3 mins read
AI has made it possible to build SaaS products with minimal technical expertise. It has also made it easier to ship insecure, unreliable systems at scale; systems that should never reach production.
Working code is easy. Trusted systems are not.
They require architecture, security, and decisions that hold under real-world use.
A Shift in Output, Not Responsibility
AI has materially changed how software is produced. It has not changed what software is.
Production systems still carry responsibility for user data, for system behaviour, for security and compliance. That responsibility does not transfer to the tool. It remains with the people who design and ship the system.
What Has Actually Changed
The cost of writing code has collapsed. Features can be generated quickly. Interfaces can be assembled in hours. Entire applications can be scaffolded from a prompt.
What has not changed is the cost of being wrong. Incorrect architectural decisions still lead to data exposure, system instability, and regulatory risk. AI reduces effort. It does not reduce consequence.
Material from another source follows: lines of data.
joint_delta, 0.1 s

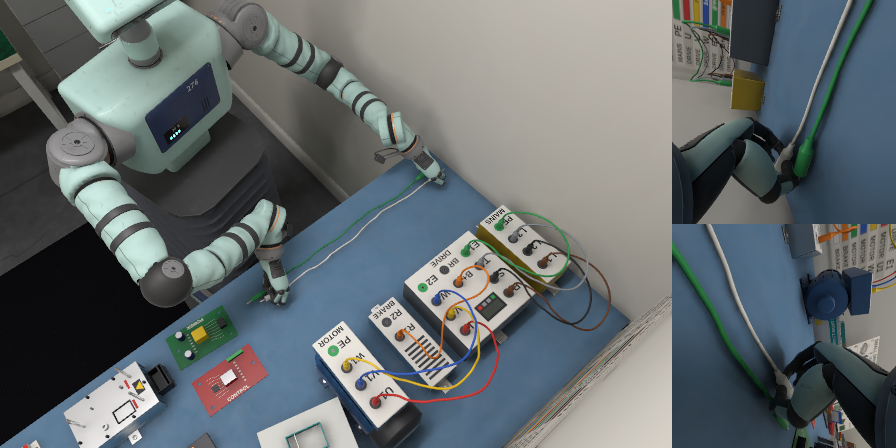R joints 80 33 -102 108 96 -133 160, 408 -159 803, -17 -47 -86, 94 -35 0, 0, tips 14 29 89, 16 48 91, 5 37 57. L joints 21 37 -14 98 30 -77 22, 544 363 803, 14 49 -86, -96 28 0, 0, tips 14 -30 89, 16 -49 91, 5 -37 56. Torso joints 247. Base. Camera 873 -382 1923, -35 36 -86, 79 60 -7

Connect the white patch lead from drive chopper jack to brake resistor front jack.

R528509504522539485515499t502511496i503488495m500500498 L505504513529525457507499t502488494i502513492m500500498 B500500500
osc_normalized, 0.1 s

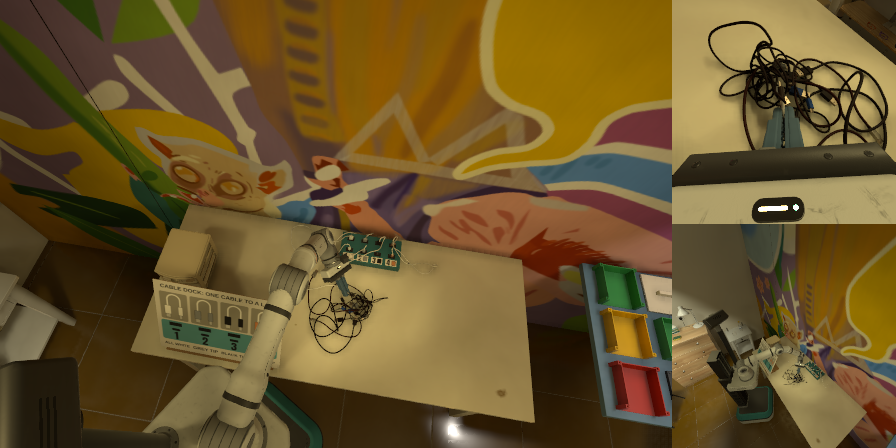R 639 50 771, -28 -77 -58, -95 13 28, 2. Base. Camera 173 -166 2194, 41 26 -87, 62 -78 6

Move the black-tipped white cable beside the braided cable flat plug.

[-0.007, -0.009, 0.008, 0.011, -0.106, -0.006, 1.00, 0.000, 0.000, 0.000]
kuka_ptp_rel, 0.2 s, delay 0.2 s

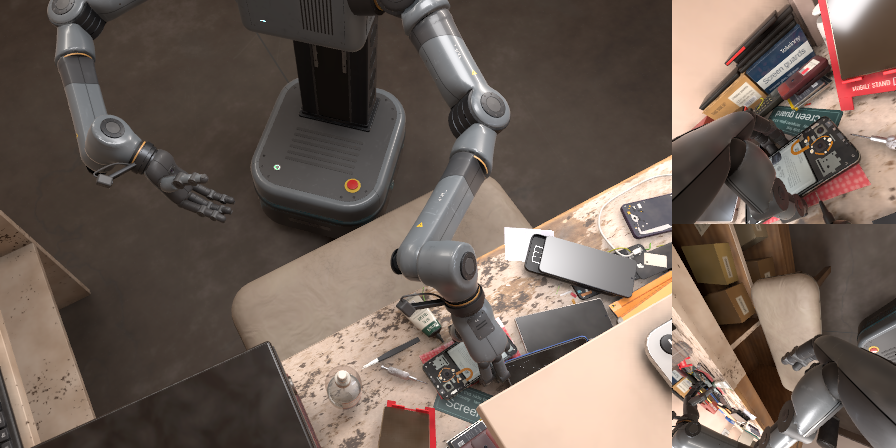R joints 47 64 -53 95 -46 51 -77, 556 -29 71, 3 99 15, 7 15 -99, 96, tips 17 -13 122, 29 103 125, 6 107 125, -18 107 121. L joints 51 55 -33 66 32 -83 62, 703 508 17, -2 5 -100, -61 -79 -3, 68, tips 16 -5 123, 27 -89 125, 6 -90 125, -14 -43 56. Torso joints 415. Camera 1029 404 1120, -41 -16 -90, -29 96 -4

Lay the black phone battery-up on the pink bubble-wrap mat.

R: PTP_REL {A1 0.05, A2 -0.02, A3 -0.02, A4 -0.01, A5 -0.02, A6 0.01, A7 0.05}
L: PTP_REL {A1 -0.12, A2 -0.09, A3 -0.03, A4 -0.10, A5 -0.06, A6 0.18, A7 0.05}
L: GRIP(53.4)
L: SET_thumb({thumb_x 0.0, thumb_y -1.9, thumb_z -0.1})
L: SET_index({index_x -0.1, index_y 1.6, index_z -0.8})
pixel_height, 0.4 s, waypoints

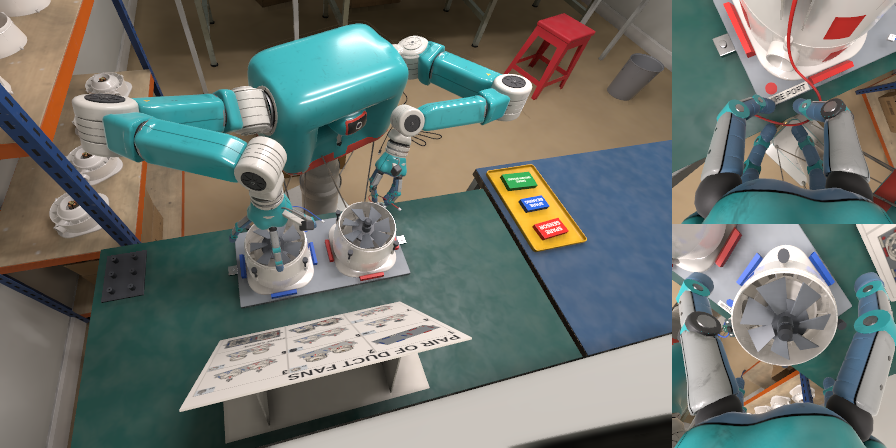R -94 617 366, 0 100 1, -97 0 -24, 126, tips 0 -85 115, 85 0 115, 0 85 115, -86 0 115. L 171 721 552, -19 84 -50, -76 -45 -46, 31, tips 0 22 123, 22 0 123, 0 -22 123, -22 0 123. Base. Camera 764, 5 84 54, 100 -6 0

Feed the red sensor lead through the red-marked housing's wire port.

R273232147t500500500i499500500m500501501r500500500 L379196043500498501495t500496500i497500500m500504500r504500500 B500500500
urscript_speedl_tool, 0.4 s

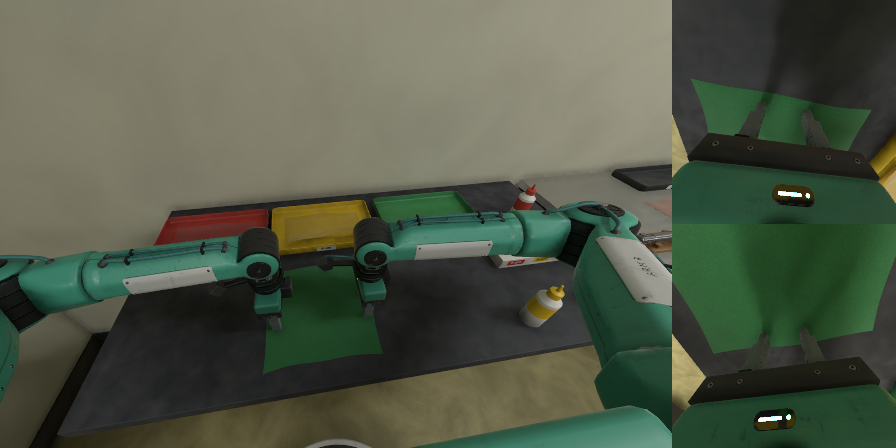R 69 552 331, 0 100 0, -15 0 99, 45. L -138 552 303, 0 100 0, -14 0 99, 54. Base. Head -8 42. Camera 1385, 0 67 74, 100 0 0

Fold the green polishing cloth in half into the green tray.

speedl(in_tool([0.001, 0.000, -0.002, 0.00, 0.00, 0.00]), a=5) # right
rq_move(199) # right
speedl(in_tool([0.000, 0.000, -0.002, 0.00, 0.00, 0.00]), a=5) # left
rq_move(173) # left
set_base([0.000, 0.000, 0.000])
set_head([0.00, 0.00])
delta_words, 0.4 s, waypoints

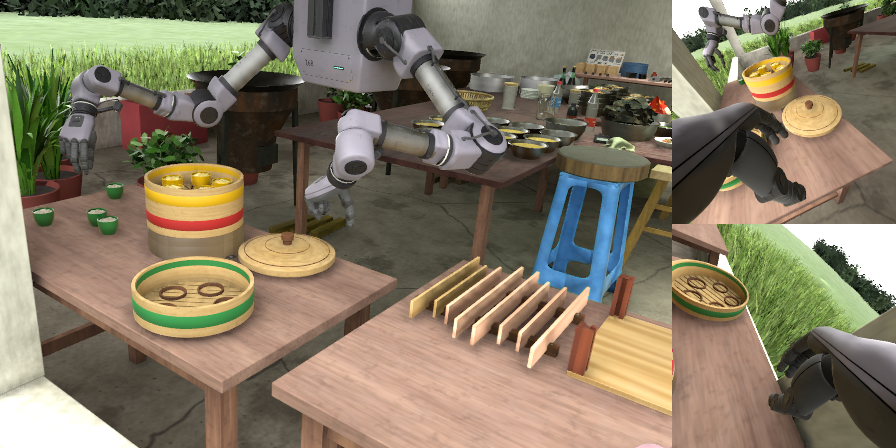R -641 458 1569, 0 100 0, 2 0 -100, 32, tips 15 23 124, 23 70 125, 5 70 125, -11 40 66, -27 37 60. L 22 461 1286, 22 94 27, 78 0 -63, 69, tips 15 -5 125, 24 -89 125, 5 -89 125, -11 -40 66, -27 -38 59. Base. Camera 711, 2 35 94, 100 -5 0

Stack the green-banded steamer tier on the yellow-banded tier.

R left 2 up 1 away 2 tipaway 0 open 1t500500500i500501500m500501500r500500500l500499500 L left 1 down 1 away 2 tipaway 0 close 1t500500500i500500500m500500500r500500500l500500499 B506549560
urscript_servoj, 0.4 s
The Pattern Worth Watching
There is a growing tendency to treat generated output as finished systems. It is most visible in early-stage SaaS: products launched without defined access control, multi-tenancy implemented without isolation guarantees, APIs exposed without validation or rate limiting, data handled without clear ownership or regional control.
These are not edge cases. They are the expected outcome when engineering is replaced with generation.
The Missing Layer: Architecture
AI can produce working code. It cannot define system boundaries, trust models, failure behaviour, or data lifecycle. These are design and architectural concerns. They require context and judgement, neither of which a model can supply on your behalf.
What Engineering Actually Looks Like Now
Engineering is not being replaced. It is being concentrated. The work shifts from writing code to defining systems: establishing boundaries, ensuring security and privacy, and maintaining coherence over time.
In practice, that means moving from code review to architecture review, evaluating interface contracts, data handling, and long-term product decisions rather than individual functions. It means designing systems that adapt and evolve, not just deliver features quickly. And it means starting with the problem, not the implementation, validating early, defining clearly, and avoiding premature build.
This requires alignment across engineering, product, and leadership. The outcome is not just speed. It is systems that deliver compounding value over time.
What this Looks Like in Practice: Building Amarius
At Altrin Systems, we faced this exact tension building Amarius, an open-source digital identity platform for professionals and teams. It provides branded digital businces card/profiles, structured contact management, and integration into CRM and operational workflows.
We prototyped the core of it in weeks. AI earned its place throughout; exploring interaction patterns, testing what was feasible, validating flows before committing further. That speed was the point. Early decisions are cheap. Late ones are not.
But Amarius is not in production. Not yet. Because moving from a working prototype to a trusted system is a different kind of work entirely. That phase is where we are now, multi-tenant isolation, identity and access control, API design, data handling and privacy, observability. The things that make a system safe to rely on.
Two phases. One standard. The AI accelerates the first. Engineering governs the second.
The issue is not using AI. It is assuming generated code equals engineered systems. It does not. The easier it becomes to build software, the more important it becomes to engineer it properly.